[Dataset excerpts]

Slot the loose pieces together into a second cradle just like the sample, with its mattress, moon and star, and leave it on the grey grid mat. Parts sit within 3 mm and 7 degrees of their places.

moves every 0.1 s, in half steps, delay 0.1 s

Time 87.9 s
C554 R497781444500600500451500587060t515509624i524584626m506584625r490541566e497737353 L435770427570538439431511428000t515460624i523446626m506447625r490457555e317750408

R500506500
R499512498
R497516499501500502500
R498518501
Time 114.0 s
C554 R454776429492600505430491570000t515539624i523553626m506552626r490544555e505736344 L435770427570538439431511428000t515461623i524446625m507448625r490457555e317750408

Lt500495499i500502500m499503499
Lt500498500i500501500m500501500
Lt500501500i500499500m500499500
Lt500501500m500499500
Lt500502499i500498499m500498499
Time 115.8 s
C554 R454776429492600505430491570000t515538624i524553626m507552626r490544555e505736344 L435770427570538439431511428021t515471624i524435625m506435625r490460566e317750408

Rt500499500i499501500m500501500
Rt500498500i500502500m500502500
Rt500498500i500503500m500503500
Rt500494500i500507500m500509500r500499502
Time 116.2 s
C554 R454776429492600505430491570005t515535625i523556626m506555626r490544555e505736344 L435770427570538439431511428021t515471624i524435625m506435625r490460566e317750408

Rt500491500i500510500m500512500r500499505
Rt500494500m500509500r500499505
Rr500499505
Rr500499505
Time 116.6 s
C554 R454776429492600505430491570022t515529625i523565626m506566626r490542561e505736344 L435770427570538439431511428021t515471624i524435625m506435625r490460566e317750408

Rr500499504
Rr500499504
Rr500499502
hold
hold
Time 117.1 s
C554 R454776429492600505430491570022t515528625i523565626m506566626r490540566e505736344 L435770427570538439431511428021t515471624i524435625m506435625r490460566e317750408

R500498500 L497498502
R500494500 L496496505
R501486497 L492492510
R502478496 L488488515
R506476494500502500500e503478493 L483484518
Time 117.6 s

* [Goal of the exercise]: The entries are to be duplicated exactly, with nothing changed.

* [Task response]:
Slot the loose pieces together into a second cradle just like the sample, with its mattress, moon and star, and leave it on the grey grid mat. Parts sit within 3 mm and 7 degrees of their places.

moves every 0.1 s, in half steps, delay 0.1 s

Time 87.9 s
C554 R497781444500600500451500587060t515509624i524584626m506584625r490541566e497737353 L435770427570538439431511428000t515460624i523446626m506447625r490457555e317750408

R500506500
R499512498
R497516499501500502500
R498518501
Time 114.0 s
C554 R454776429492600505430491570000t515539624i523553626m506552626r490544555e505736344 L435770427570538439431511428000t515461623i524446625m507448625r490457555e317750408

Lt500495499i500502500m499503499
Lt500498500i500501500m500501500
Lt500501500i500499500m500499500
Lt500501500m500499500
Lt500502499i500498499m500498499
Time 115.8 s
C554 R454776429492600505430491570000t515538624i524553626m507552626r490544555e505736344 L435770427570538439431511428021t515471624i524435625m506435625r490460566e317750408

Rt500499500i499501500m500501500
Rt500498500i500502500m500502500
Rt500498500i500503500m500503500
Rt500494500i500507500m500509500r500499502
Time 116.2 s
C554 R454776429492600505430491570005t515535625i523556626m506555626r490544555e505736344 L435770427570538439431511428021t515471624i524435625m506435625r490460566e317750408

Rt500491500i500510500m500512500r500499505
Rt500494500m500509500r500499505
Rr500499505
Rr500499505
Time 116.6 s
C554 R454776429492600505430491570022t515529625i523565626m506566626r490542561e505736344 L435770427570538439431511428021t515471624i524435625m506435625r490460566e317750408

Rr500499504
Rr500499504
Rr500499502
hold
hold
Time 117.1 s
C554 R454776429492600505430491570022t515528625i523565626m506566626r490540566e505736344 L435770427570538439431511428021t515471624i524435625m506435625r490460566e317750408

R500498500 L497498502
R500494500 L496496505
R501486497 L492492510
R502478496 L488488515
R506476494500502500500e503478493 L483484518
Time 117.6 s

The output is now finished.